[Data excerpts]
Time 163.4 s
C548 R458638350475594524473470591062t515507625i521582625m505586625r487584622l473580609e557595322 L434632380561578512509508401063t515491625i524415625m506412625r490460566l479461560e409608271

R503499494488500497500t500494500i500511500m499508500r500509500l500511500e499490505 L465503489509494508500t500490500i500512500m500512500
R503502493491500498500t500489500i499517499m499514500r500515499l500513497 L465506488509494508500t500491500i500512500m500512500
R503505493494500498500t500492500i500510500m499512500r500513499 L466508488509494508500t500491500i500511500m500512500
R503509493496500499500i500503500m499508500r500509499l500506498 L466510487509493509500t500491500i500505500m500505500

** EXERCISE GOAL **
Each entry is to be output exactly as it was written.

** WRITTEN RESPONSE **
Time 163.4 s
C548 R458638350475594524473470591062t515507625i521582625m505586625r487584622l473580609e557595322 L434632380561578512509508401063t515491625i524415625m506412625r490460566l479461560e409608271

R503499494488500497500t500494500i500511500m499508500r500509500l500511500e499490505 L465503489509494508500t500490500i500512500m500512500
R503502493491500498500t500489500i499517499m499514500r500515499l500513497 L465506488509494508500t500491500i500512500m500512500
R503505493494500498500t500492500i500510500m499512500r500513499 L466508488509494508500t500491500i500511500m500512500
R503509493496500499500i500503500m499508500r500509499l500506498 L466510487509493509500t500491500i500505500m500505500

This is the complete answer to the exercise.